Los arqueólogos han podido constatar que muchos hogares griegos y romanos poseían esculturas del rostro de Epicuro, algunas de ellas de pequeño tamaño. Es cierto que los antiguos amaban atesorar imágenes de los sabios, pero aquí nos encontramos ante un caso verdaderamente especial, pues se han hallado estatuillas del filósofo de Samos incluso en los hogares de gente común y sin intereses intelectuales. La explicación a este fenómeno es de gran relevancia filosófica: se creía que la contemplación del rostro de Epicuro tenía la virtud de serenar el espíritu, pero no por magia, sino por la fuerza del ejemplo del Salvador (la elección de este apodo para referirse a un filósofo demuestra hasta qué punto la búsqueda de un sentido filosófico tenía ya un sentido religioso). Epicuro comparaba su filosofía con la medicina: quería convertirse en el terapeuta del espíritu, el médico del alma que alivia los sufrimientos crónicos (la angustia vital) o el cirujano de las pasiones que trata de extirpar los males (los deseos, las insatisfacciones). La filosofía es la medicina más indicada para las tres patologías psíquicas más frecuentes: el temor a los dioses, el pensamiento de la muerte y el dolor físico. En la búsqueda de un sano y moderado placer de vivir, ofrece un remedio universal, un bien a disposición de todos. De hecho, la escuela de Epicuro debía ser muy parecida a una moderna casa de reposo: un sencillo y tranquilo jardín en los suburbios de Atenas, lejos del fragor de la ciudad y de la política. Allí el filósofo acogía a todos sin distinción: mujeres, esclavos, incluso prostitutas arrepentidas; curaba el cuerpo con los remedios clínicos más adecuados, y el espíritu con la fuerza del ejemplo. Él mismo, gravemente enfermo y presa de grandes sufrimientos, escribió una última carta a cierto amigo proclamando en ella que la vida es dulce, feliz y siempre digna de ser vivida.
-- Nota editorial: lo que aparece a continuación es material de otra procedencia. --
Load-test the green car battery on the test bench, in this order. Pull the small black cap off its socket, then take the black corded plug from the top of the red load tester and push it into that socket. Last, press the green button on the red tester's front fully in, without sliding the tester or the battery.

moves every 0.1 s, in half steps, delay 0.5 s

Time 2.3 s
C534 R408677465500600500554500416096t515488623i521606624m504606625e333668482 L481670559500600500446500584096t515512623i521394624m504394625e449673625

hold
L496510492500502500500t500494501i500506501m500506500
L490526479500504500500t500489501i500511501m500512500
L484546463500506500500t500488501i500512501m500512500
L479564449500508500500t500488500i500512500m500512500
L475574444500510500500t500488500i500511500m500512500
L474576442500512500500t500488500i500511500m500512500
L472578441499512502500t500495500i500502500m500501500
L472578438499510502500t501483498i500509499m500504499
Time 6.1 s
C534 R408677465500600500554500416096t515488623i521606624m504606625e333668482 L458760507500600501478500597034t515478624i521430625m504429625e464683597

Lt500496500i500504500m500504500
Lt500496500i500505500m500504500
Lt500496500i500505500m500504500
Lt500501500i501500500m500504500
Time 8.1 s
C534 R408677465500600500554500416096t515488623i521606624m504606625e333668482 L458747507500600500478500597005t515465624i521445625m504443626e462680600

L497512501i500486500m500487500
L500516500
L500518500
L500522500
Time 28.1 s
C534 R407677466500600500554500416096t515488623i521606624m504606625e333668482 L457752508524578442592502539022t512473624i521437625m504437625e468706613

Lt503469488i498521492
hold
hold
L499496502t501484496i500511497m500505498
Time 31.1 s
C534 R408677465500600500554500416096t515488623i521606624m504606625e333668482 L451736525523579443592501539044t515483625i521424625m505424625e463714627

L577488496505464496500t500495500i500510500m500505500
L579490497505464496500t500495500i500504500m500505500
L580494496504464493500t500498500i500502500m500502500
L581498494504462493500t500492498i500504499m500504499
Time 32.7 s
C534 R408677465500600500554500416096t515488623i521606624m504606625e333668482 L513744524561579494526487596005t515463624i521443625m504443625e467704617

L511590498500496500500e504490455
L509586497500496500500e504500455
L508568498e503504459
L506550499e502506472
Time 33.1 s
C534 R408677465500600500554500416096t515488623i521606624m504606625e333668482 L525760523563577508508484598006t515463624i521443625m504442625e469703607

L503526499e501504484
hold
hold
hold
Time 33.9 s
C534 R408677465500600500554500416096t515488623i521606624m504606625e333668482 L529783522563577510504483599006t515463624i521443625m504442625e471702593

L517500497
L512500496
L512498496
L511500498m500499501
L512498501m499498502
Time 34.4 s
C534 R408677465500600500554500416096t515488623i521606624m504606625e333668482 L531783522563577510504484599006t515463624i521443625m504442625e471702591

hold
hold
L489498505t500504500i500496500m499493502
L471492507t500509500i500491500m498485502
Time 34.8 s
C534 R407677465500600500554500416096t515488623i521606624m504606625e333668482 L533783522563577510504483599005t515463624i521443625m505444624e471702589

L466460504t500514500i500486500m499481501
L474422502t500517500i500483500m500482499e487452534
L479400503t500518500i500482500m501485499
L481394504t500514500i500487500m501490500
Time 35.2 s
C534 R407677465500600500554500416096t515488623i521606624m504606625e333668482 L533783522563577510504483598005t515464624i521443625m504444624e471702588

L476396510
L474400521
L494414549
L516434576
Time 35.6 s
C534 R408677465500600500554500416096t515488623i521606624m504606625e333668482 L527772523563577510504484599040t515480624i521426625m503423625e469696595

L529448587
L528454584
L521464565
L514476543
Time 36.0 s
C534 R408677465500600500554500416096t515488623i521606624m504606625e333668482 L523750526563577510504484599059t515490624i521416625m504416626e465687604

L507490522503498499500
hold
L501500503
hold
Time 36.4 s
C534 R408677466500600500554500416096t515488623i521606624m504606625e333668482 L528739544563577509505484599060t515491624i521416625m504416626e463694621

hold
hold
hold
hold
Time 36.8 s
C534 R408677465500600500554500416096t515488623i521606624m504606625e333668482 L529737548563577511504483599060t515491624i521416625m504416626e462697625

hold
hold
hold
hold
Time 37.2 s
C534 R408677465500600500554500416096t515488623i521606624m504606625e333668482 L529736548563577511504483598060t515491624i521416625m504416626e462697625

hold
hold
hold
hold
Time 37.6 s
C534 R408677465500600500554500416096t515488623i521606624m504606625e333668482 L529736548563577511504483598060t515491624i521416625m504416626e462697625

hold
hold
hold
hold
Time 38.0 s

De Epicuro nos han llegado: tres Cartas, cuarenta Máximas, el Testamento, la Carta a Herodoto, sobre física; la Carta a Pitocles, sobre los fenómenos celestes; la Carta a Meneceo, sobre ética.


45 El placer es la finalidad de una vida bienaventurada.

EL PROBLEMA: ¿Cuál es la mejor manera de regular la propia vida? ¿En qué consiste la felicidad? ¿Es bueno tener muchos deseos?
LA TESIS: El placer y la felicidad son, sin duda, los criterios que guían al ser humano. El problema radica en establecer cuál es el verdadero placer. Es decir, cómo optimizar el bienestar personal teniendo en cuenta que a un gozo inmediato corresponde a menudo un dolor futuro. Según Epicuro, la solución más sabia está en calcular; es decir, en someter la búsqueda de la felicidad al juicio de la razón. Para ello es necesario eliminar los miedos inútiles (el miedo a la muerte, al dolor) y moderar las necesidades, de manera que su goce no se torne en lo contrario. Y, sobre todo, es preciso cultivar la tranquilidad de ánimo, la serenidad. (De la Carta a Meneceo).

Platón consideraba demasiado arriesgado que los adolescentes se acercaran a la filosofía, pero para Epicuro, cualquier edad es adecuada.

  • Epicuro a Meneceo, salud.
Ni se muestre remiso el joven a filosofar ni se canse el anciano de hacerlo. Porque para cuidar de la salud del alma, nunca se es ni demasiado joven ni demasiado anciano. Quien afirma que aún no le ha llegado la hora o que ya le pasó la edad de hacerlo, es como si dijera que aún no tiene la edad de ser feliz, o que ya la ha pasado. Así pues, es necesario filosofar cuando se es joven y cuando se es viejo. En el segundo caso para rejuvenecerse con el recuerdo de los gratos bienes pasados; y en el primer caso, para ser, pese a la juventud, tan intrépido ante el porvenir como un anciano.

La felicidad es el principal problema del individuo.

  • Debemos meditar, por lo tanto, sobre las cosas que nos procuran felicidad, porque en verdad si disfrutamos de ella lo poseemos todo, y si nos falta hacemos todo lo posible por tenerla. Por consiguiente, los principios que siempre te he ido repitiendo, practícalos y medítalos, aceptándolos como máximas necesarias para llevar una vida feliz.
Si los dioses interviniesen en la vida humana –como piensa la mayoría-, alcanzar la felicidad no dependería de nosotros.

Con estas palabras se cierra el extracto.